Сборник воспоминаний «Афганистан 1979-1982 Воспоминания связиста».
"Борись с трудностями умом, а с опасностями — опытом."
Русская народная пословица
В конце 70-х почти каждый из моих знакомых офицеров и прапорщиков мечтал поехать на работу за границу, где кроме того, что платили в несколько раз больше, еще была возможность купить любые, как тогда говорили, товары народно-хозяйственного назначения заграничного производства. То есть модную, современную одежду, радиоаппарату, часы, сервизы и тому подобные дефициты.
Попасть к «хорошую» страну, типа Германии, Польши или Чехословакии могли только очень «блатные», то есть имевшие высокопоставленных родственников, или как тогда говорили люди с «рукой». У нас в отделении телефонного центра 14 полевого узла связи Генерального штаба ребята даже шутили по этому поводу, называя себя «инвалидами», то есть людьми не имеющими такой «руки». То, что мы все служили в Москве, попав сюда сразу после окончания училища, могло бы вызвать у неискушенного читателя ухмылку.
Мол, лукавит, товарищ! Сам в Москве оказался сразу после училища, наверняка неспроста! Но дело в том, что многочисленные учения, постоянные полевые выезды на неделю за город, длительные командировки и высокая требовательность во всем со стороны многочисленного начальства, делали наш узел связи совсем не привлекательным для блатных.

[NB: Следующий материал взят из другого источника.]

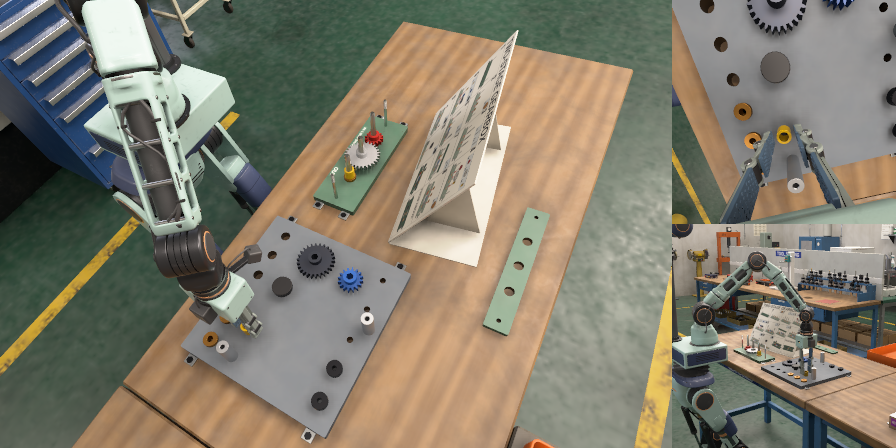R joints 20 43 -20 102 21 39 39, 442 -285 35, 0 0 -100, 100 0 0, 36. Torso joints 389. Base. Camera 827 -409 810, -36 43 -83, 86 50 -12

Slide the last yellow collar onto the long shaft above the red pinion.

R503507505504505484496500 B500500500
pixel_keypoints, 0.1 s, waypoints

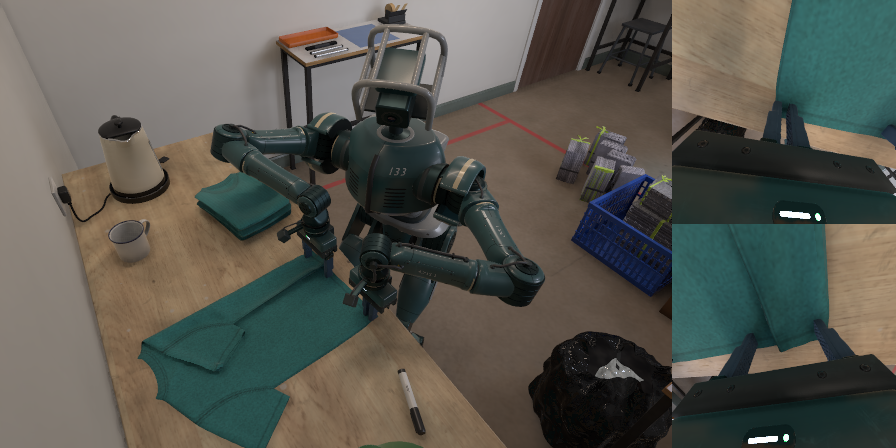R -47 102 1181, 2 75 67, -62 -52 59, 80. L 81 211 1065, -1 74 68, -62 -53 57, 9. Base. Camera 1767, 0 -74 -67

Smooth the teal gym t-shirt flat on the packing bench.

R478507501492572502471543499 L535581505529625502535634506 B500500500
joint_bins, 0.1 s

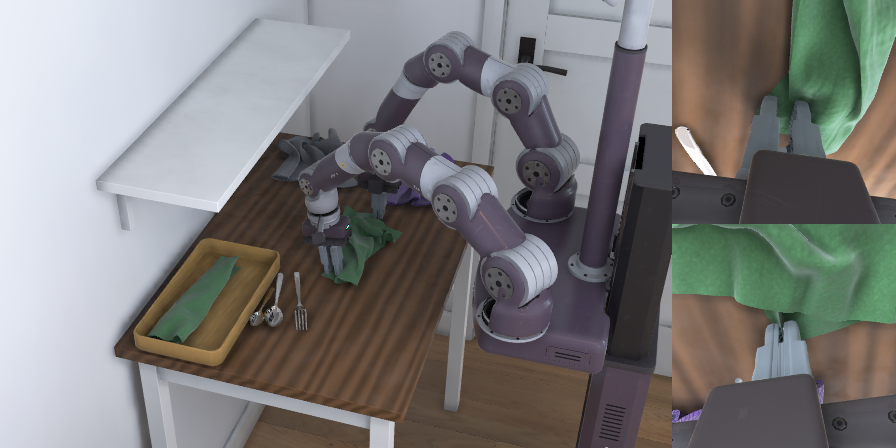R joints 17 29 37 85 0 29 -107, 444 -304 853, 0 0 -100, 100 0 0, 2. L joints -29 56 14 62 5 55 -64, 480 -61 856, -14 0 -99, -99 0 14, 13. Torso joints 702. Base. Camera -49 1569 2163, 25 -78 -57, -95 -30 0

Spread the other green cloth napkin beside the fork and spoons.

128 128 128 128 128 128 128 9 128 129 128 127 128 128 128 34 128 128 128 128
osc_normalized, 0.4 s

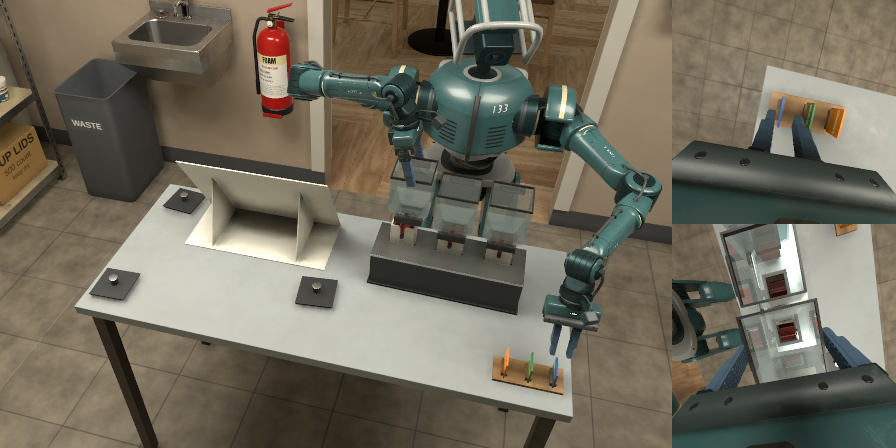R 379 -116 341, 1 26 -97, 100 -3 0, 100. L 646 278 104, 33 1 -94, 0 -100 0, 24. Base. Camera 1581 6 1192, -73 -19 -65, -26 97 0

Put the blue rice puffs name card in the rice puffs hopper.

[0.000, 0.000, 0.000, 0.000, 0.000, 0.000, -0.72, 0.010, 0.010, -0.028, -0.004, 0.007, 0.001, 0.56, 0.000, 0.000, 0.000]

По сравнению, скажем, с такими местами, как предприятия промышленности, училища и академия (в них попало несколько выпускников и нашей группы), различные заказывающие управления и НИИ. Я попал служить в нашу часть видимо просто по ошибке кадровиков. В предписании явиться к месту прохождения дальнейшей службы были записаны лишь номер в/ч и адрес: г. Химки Московской области.
В нашей группе назначения в подмосковные города получили, наверное, больше половины её ребят. Так что ничего удивительного в том, что я тоже был направлен в Подмосковье, не было.
На самом же деле оказалось, что моя воинская часть находилась в районе г. Москвы, с одноименным названием Химки, или точнее Химки-Ховрино. Да, в момент своего создания это место было Подмосковьем, но Москва разрослась и оно оказалась уже в самом городе. Скорее всего кадровик этого не знал, считая, что как и всех , посылает меня в область. И когда я приехал в горвоенкомат указанного в предписании города, мне сообщили , что такой воинской части у них нет. И только случайно находившийся в это время там прапорщик вспомнил , что возможно она находиться напротив г.Химки, через канал и кольцевую дорогу, в самой Москве.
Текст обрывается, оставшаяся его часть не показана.